Once renamed, change standard-ebooks.tex and jekyll-hyde.tex to reference the appropriate project and product. That is, standard-ebooks.tex will use:

\product jekyll-hide

And jekyll-hyde.tex must now reference the new project name:

\project standard-ebooks

Rebuild to make sure everything still works:

cd $HOME/dev/writing/book/standard-ebooks
context jekyll-hyde/jekyll-hyde.tex --path=jekyll-hyde

If all went well, a new PDF file is produced.

Create Contents

Previously, we copied (or linked) the contents.tex file into the product directory. The build script has options to automate this task:

By default, the main build file is searched for in the current working directory (.) and its file name is main—the .tex extension is added by the script. To use the standard-ebooks styling for Jekyll and Hyde, run the following:

./build -V -i jekyll-hyde -d standard-ebooks/jekyll-hyde -b \
  robert-louis-stevenson_the-strange-case-of-dr-jekyll-and-mr-hyde

Remember that the -c argument instructs pandoc to run the classifier lua filter, meaning the following will also break the build:

./build -V -c -i jekyll-hyde -d standard-ebooks/jekyll-hyde -b \
  robert-louis-stevenson_the-strange-case-of-dr-jekyll-and-mr-hyde

Although the build is still broken, we can organize the setups.

Define Macros

Temporarily change standard-ebooks/prj-para.tex to fix the build:

\startenvironment *
  \definestartstop[bookauthor][]
  \definestartstop[bookfooter][]
  \definestartstop[bookletter][]
  \definestartstop[bookpostscript][]
  \definestartstop[booksignature][][]
  \definestartstop[booktitle][style=italic, color=darkblue]
  \definestartstop[bookvalediction][]
\stopenvironment

Re-run:

./build -V -c -i jekyll-hyde -d standard-ebooks/jekyll-hyde -b \
  robert-louis-stevenson_the-strange-case-of-dr-jekyll-and-mr-hyde 

Review novel.pdf:

Successful Build

The build is fixed. At last, we can move on to crafting a project theme.

Project Theme

Defining all the styles in a single file would be boorish. Instead, consider isolating different presentation aspects by their responsibilities:

body
Complete novel contents
colours
Constants and setups for colours
counters
Values for tallying
dimensions
Constants for common sizes
document
Meta information about the document
figures
How figures are loaded and presented
fonts
Font families and font features
front matter
Adds title page and table of contents
headers
Page headers and footers
headings
Volume, part, chapter, section, and subsection headings
layouts
Margins and other page layout settings
letters
Hand-written postal letters
lists
Enumerated and itemized lists
modules
Modules to enhance functionality
pages
Page numbering
paper
Document page and trim sizes
paragraphs
Interline space, indentation, alignment, drop-caps, etc.
penalties
Restrictions regarding widows and orphans
strings
Constants for common words, nouns, and phrases
tables
Tabular data
title
Title page (author name and book title)
toc
Table of contents
uppercase
Font feature to employ uppercase text

More document components can be added as needs arise.
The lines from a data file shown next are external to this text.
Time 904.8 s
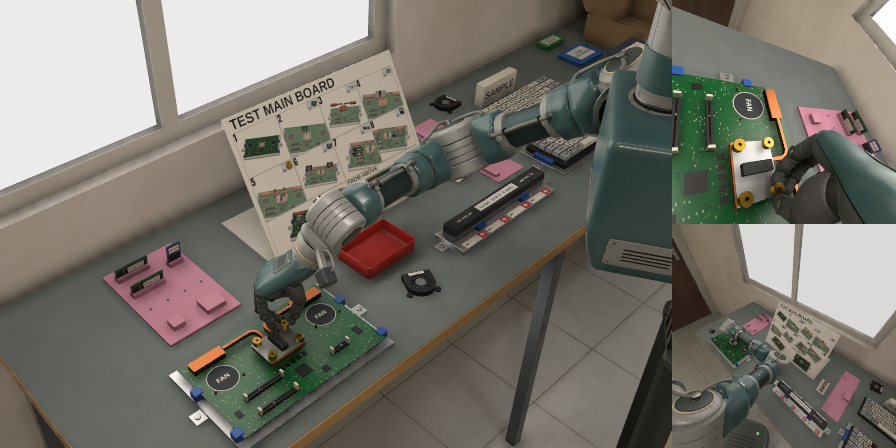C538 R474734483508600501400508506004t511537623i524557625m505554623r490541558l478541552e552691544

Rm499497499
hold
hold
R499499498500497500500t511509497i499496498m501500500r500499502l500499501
The above list covers elements common to many books. We’ll explore a few key points of each in turn; download the theme source files in advance to follow along.

Body

Quite often books will use Roman numerals for the front matter and Arabic numerals for the prose. To make this happen in ConText, the front matter must be distinguished from the body matter. In the XSL file, the book’s body is annotated with ::: body, which is later translated to a \startbookbody macro. Inside prj-body.tex, that \startbookbody and its associated \stopbookbody macro are mapped to macros that ConTeXt can parse, namely \startbodymatter and \stopbodymatter:

\let\startbookbody\startbodymatter
\let\stopbookbody\stopbodymatter

Colours

Create a consistent colour experience by defining colour constants. For demonstration purposes, we’ll use a two-colour and one-shade system comprised of a main colour, an accent colour, and neutrals. A couple of sites to help pick out colours are Colour Lovers (most loved) and Colormind (lock-in colours and let the computer generate the rest). After settling on a palette, update the prj-colour.tex file.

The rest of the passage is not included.